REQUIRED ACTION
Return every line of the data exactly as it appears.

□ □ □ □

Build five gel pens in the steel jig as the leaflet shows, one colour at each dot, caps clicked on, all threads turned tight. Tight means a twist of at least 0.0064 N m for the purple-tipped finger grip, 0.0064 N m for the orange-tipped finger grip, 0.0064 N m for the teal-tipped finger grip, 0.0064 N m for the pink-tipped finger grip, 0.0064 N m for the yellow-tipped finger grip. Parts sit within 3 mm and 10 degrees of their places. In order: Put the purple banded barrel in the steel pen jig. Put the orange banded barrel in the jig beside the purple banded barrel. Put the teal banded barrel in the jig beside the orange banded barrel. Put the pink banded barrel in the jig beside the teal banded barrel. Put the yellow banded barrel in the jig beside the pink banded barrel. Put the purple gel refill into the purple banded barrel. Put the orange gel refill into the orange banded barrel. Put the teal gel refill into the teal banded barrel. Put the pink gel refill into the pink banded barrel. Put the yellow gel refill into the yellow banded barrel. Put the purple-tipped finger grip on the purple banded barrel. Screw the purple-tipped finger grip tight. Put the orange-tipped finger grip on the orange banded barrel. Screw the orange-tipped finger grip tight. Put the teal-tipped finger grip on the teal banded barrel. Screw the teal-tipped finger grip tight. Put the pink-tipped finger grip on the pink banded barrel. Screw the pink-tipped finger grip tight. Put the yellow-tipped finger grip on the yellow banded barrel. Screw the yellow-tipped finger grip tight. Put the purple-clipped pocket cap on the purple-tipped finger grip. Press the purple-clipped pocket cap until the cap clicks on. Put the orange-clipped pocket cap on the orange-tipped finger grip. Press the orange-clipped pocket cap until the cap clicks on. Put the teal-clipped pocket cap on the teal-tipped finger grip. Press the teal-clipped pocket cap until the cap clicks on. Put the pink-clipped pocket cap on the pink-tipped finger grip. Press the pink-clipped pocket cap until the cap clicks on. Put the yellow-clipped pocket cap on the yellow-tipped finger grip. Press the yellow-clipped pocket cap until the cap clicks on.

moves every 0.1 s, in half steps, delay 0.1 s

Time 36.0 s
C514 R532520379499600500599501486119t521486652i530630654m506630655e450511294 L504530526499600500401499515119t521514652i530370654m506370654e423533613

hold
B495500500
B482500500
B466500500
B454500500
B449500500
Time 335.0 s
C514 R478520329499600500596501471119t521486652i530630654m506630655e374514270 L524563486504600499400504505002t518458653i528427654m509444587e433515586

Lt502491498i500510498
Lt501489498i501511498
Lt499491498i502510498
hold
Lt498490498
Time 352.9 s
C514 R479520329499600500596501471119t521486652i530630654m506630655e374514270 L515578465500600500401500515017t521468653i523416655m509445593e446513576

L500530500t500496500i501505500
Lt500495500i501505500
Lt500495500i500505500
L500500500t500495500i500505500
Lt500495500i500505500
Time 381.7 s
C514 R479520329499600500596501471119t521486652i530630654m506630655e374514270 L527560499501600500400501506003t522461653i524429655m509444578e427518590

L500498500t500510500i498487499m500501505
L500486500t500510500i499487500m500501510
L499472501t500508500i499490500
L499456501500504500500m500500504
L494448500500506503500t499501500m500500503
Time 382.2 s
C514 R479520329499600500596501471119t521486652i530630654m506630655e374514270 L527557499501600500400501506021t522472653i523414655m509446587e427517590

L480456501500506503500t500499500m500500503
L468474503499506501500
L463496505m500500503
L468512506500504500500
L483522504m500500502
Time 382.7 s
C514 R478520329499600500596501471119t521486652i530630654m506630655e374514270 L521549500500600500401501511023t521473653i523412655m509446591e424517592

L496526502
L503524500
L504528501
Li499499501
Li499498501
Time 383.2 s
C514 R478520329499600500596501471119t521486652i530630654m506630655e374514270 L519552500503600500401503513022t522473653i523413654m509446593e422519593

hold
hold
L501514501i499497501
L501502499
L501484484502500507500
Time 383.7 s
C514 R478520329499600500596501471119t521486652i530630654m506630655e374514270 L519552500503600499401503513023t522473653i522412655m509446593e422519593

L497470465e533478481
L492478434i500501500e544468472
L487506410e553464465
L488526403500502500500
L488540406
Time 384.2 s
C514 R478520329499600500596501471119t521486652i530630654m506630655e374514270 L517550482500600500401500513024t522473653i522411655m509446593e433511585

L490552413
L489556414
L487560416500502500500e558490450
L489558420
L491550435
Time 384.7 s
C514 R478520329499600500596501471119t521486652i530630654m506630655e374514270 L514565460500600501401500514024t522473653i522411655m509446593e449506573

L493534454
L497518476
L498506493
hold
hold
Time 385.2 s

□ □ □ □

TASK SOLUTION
Build five gel pens in the steel jig as the leaflet shows, one colour at each dot, caps clicked on, all threads turned tight. Tight means a twist of at least 0.0064 N m for the purple-tipped finger grip, 0.0064 N m for the orange-tipped finger grip, 0.0064 N m for the teal-tipped finger grip, 0.0064 N m for the pink-tipped finger grip, 0.0064 N m for the yellow-tipped finger grip. Parts sit within 3 mm and 10 degrees of their places. In order: Put the purple banded barrel in the steel pen jig. Put the orange banded barrel in the jig beside the purple banded barrel. Put the teal banded barrel in the jig beside the orange banded barrel. Put the pink banded barrel in the jig beside the teal banded barrel. Put the yellow banded barrel in the jig beside the pink banded barrel. Put the purple gel refill into the purple banded barrel. Put the orange gel refill into the orange banded barrel. Put the teal gel refill into the teal banded barrel. Put the pink gel refill into the pink banded barrel. Put the yellow gel refill into the yellow banded barrel. Put the purple-tipped finger grip on the purple banded barrel. Screw the purple-tipped finger grip tight. Put the orange-tipped finger grip on the orange banded barrel. Screw the orange-tipped finger grip tight. Put the teal-tipped finger grip on the teal banded barrel. Screw the teal-tipped finger grip tight. Put the pink-tipped finger grip on the pink banded barrel. Screw the pink-tipped finger grip tight. Put the yellow-tipped finger grip on the yellow banded barrel. Screw the yellow-tipped finger grip tight. Put the purple-clipped pocket cap on the purple-tipped finger grip. Press the purple-clipped pocket cap until the cap clicks on. Put the orange-clipped pocket cap on the orange-tipped finger grip. Press the orange-clipped pocket cap until the cap clicks on. Put the teal-clipped pocket cap on the teal-tipped finger grip. Press the teal-clipped pocket cap until the cap clicks on. Put the pink-clipped pocket cap on the pink-tipped finger grip. Press the pink-clipped pocket cap until the cap clicks on. Put the yellow-clipped pocket cap on the yellow-tipped finger grip. Press the yellow-clipped pocket cap until the cap clicks on.

moves every 0.1 s, in half steps, delay 0.1 s

Time 36.0 s
C514 R532520379499600500599501486119t521486652i530630654m506630655e450511294 L504530526499600500401499515119t521514652i530370654m506370654e423533613

hold
B495500500
B482500500
B466500500
B454500500
B449500500
Time 335.0 s
C514 R478520329499600500596501471119t521486652i530630654m506630655e374514270 L524563486504600499400504505002t518458653i528427654m509444587e433515586

Lt502491498i500510498
Lt501489498i501511498
Lt499491498i502510498
hold
Lt498490498
Time 352.9 s
C514 R479520329499600500596501471119t521486652i530630654m506630655e374514270 L515578465500600500401500515017t521468653i523416655m509445593e446513576

L500530500t500496500i501505500
Lt500495500i501505500
Lt500495500i500505500
L500500500t500495500i500505500
Lt500495500i500505500
Time 381.7 s
C514 R479520329499600500596501471119t521486652i530630654m506630655e374514270 L527560499501600500400501506003t522461653i524429655m509444578e427518590

L500498500t500510500i498487499m500501505
L500486500t500510500i499487500m500501510
L499472501t500508500i499490500
L499456501500504500500m500500504
L494448500500506503500t499501500m500500503
Time 382.2 s
C514 R479520329499600500596501471119t521486652i530630654m506630655e374514270 L527557499501600500400501506021t522472653i523414655m509446587e427517590

L480456501500506503500t500499500m500500503
L468474503499506501500
L463496505m500500503
L468512506500504500500
L483522504m500500502
Time 382.7 s
C514 R478520329499600500596501471119t521486652i530630654m506630655e374514270 L521549500500600500401501511023t521473653i523412655m509446591e424517592

L496526502
L503524500
L504528501
Li499499501
Li499498501
Time 383.2 s
C514 R478520329499600500596501471119t521486652i530630654m506630655e374514270 L519552500503600500401503513022t522473653i523413654m509446593e422519593

hold
hold
L501514501i499497501
L501502499
L501484484502500507500
Time 383.7 s
C514 R478520329499600500596501471119t521486652i530630654m506630655e374514270 L519552500503600499401503513023t522473653i522412655m509446593e422519593

L497470465e533478481
L492478434i500501500e544468472
L487506410e553464465
L488526403500502500500
L488540406
Time 384.2 s
C514 R478520329499600500596501471119t521486652i530630654m506630655e374514270 L517550482500600500401500513024t522473653i522411655m509446593e433511585

L490552413
L489556414
L487560416500502500500e558490450
L489558420
L491550435
Time 384.7 s
C514 R478520329499600500596501471119t521486652i530630654m506630655e374514270 L514565460500600501401500514024t522473653i522411655m509446593e449506573

L493534454
L497518476
L498506493
hold
hold
Time 385.2 s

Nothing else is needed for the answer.